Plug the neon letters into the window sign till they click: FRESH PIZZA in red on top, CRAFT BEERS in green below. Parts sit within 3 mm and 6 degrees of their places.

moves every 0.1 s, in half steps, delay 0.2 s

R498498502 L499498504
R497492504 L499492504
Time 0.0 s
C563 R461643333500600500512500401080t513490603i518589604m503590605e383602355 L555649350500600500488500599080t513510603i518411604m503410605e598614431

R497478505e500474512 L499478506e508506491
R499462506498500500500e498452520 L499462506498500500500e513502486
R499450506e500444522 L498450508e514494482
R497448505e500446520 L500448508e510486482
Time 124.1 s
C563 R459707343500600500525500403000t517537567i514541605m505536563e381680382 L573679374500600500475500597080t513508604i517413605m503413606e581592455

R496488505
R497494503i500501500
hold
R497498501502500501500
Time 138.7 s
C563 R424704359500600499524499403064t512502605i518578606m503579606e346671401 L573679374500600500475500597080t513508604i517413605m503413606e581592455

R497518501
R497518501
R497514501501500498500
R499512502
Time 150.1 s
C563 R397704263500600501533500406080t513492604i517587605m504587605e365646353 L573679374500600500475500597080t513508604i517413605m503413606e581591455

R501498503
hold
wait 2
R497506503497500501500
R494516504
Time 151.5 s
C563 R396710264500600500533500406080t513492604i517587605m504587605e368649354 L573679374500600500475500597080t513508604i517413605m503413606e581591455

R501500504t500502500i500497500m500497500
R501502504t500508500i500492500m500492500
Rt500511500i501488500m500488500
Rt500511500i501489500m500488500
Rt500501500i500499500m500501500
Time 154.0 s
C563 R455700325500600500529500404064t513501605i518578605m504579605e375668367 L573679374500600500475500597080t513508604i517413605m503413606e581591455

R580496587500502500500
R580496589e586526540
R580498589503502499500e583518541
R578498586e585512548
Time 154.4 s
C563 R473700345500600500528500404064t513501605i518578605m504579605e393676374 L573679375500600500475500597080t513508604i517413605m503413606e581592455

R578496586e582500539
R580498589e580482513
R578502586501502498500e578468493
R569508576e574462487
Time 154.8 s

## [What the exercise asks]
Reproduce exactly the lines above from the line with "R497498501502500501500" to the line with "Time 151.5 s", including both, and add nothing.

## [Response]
R497498501502500501500
Time 138.7 s
C563 R424704359500600499524499403064t512502605i518578606m503579606e346671401 L573679374500600500475500597080t513508604i517413605m503413606e581592455

R497518501
R497518501
R497514501501500498500
R499512502
Time 150.1 s
C563 R397704263500600501533500406080t513492604i517587605m504587605e365646353 L573679374500600500475500597080t513508604i517413605m503413606e581591455

R501498503
hold
wait 2
R497506503497500501500
R494516504
Time 151.5 s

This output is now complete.